The approval was based on a phase 2 clinical trial, in which patients received either Pomalyst and low-dose dexemethasone, a type of steroid, or Pomalyst alone. In those on Pomalyst alone, 7.4 percent had their cancer completely or partially disappear, compared with 29.2 percent for those receiving the combination. This response lasted for more than seven months in the combination arm.
Side effects included low white and red blood cell counts, fever and infections. For details, visit pomalyst.com or call 800-931-8691.
On Dec. 14, the FDA approved Iclusig (ponatinib) to treat adults with tyrosine kinase inhibitor (TKI)-resistant or intolerant Philadelphia chromosome-positive acute lymphoblastic leukemia (Ph+ ALL) and chronic myeloid leukemia in the chronic, accelerated and blast phases. Both diseases contain the mutant BCR-ABL gene, which produces the bcr-abl tyrosine kinase, a protein that signals malignant white blood cells to grow. TKIs typically deactivate these proteins, but for some patients with the mutant gene T315I, TKIs are prevented from reaching these proteins. Iclusig targets cells with the T315I mutation and thwarts other mutations that make these cells resistant to treatment with traditional TKIs.

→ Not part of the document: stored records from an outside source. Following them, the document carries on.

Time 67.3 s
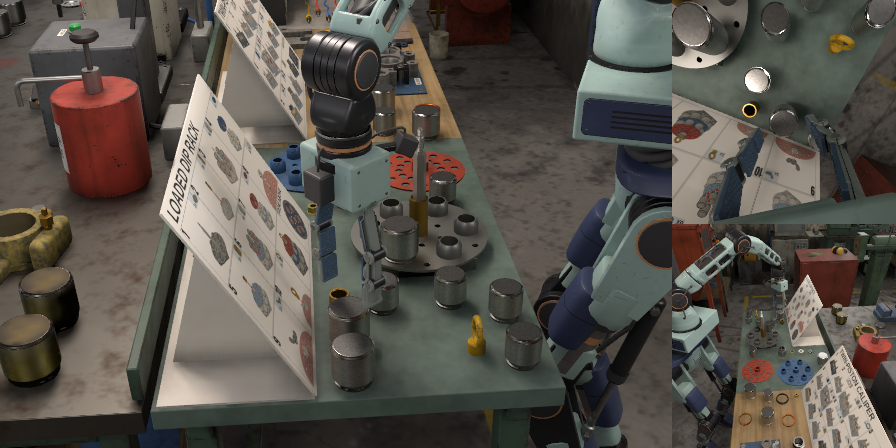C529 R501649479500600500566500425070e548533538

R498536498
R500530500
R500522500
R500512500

Side effects included high blood pressure, abdominal and joint pain, rash and fatigue. Iclusig also carries a boxed warning that it can cause blood clots and liver toxicity.
For details, visit iclusig.com or call 855-552-7423.
On Nov. 29, Cometriq (cabozantinib) received FDA approval for treating patients with metastatic medullary thyroid cancer. Although an estimated 56,000 Americans received a thyroid cancer diagnosis in 2012, only about 2,240 of these cases were medullary.
The approval was based on a 330-patient trial in which those who received Cometriq lived an average of 7.2 months longer without their cancer growing than patients who received placebo. Also, 27 percent of patients on the drug saw their tumors shrink, whereas for those on the placebo, there were no tumor size reductions.
Side effects included diarrhea, mouth sores, nausea and fatigue. A boxed warning also advises that severe bleeding and holes in the colon occurred in some patients taking this drug.
For details, visit cometriq.com or call 855- 253-3273.
In 2011, the FDA approved Zytiga (abiraterone acetate) to treat men with metastatic, hormone-resistant prostate cancer after their cancer had progressed while on docetaxel. But on Dec. 10, the FDA expanded Zytiga’s indication to treat this patient population before they’ve received chemotherapy.
The approval was based on a study of 1,088 men with metastatic, hormone-resistant prostate cancer who had not previously had chemotherapy. Men taking Zytiga had a median overall survival of 35.3 months compared with 30.1 months for those taking a placebo.
Side effects included fatigue, joint swelling, diarrhea and vomiting.
For details, visit zytiga.com or call 855-998-4421.